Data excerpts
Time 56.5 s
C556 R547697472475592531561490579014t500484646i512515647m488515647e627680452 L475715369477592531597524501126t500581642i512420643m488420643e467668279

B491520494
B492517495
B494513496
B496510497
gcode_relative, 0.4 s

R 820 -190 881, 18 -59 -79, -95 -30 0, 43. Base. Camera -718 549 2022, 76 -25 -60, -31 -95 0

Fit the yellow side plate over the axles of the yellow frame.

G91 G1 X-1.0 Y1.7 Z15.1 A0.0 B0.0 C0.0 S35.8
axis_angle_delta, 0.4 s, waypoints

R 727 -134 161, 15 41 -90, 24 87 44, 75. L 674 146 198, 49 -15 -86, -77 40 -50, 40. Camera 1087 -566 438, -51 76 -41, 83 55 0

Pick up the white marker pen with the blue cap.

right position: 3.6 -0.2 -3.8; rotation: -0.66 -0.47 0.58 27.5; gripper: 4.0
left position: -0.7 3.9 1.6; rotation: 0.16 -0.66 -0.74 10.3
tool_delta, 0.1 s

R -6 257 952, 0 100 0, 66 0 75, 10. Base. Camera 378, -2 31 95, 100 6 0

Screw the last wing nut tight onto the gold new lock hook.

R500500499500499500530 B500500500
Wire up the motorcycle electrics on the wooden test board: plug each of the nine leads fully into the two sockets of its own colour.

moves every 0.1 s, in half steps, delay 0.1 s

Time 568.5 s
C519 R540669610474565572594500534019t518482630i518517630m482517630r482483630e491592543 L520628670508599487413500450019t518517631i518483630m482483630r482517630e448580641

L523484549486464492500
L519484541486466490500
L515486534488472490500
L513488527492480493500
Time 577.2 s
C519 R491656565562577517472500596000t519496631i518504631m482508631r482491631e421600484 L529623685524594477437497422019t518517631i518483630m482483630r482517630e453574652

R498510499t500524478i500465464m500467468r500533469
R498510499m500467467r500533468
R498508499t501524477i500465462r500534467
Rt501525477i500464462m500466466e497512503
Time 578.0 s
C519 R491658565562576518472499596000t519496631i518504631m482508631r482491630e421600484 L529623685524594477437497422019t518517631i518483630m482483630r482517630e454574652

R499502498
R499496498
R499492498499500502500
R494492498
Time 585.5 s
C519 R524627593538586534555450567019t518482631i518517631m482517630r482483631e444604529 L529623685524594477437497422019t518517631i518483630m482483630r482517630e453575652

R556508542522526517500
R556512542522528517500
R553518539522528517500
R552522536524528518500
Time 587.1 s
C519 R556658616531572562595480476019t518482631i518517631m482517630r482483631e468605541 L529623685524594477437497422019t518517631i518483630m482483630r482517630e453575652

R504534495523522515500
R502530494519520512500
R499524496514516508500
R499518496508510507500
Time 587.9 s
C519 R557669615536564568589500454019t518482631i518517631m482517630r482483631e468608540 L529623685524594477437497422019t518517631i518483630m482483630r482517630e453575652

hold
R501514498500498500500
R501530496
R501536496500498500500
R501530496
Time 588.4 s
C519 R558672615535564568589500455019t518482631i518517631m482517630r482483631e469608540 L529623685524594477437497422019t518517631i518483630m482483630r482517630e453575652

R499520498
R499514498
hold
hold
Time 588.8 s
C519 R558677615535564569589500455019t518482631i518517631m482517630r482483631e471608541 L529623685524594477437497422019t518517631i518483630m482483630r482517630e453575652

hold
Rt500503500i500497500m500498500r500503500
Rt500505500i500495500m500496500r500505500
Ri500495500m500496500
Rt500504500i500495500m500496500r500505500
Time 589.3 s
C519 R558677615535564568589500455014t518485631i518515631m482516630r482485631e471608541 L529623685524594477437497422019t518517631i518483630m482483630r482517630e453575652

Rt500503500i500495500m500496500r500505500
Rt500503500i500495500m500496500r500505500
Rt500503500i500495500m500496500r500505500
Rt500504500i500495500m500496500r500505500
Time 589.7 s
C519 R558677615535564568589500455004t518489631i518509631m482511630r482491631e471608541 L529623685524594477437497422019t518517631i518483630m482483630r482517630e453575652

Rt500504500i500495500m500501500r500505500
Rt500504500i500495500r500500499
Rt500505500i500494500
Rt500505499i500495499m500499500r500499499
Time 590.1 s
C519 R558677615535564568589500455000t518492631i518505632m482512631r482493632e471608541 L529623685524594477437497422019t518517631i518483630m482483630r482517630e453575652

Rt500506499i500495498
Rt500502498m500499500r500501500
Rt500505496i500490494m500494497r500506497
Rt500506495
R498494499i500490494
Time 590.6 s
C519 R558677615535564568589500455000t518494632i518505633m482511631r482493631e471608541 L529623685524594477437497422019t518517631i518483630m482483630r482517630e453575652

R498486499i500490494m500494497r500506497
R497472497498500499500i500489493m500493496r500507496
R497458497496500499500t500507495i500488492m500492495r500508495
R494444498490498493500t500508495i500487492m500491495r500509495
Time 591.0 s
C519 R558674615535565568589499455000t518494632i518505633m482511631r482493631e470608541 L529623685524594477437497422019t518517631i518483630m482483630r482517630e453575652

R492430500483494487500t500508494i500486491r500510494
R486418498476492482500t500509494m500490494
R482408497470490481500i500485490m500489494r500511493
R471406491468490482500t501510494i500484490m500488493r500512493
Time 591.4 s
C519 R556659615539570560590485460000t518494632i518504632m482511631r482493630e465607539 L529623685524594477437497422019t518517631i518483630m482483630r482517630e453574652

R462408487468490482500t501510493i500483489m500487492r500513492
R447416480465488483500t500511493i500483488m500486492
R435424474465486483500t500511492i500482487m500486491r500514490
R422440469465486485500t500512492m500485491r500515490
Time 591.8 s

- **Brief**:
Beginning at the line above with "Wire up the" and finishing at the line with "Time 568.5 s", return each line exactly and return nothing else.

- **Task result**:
Wire up the motorcycle electrics on the wooden test board: plug each of the nine leads fully into the two sockets of its own colour.

moves every 0.1 s, in half steps, delay 0.1 s

Time 568.5 s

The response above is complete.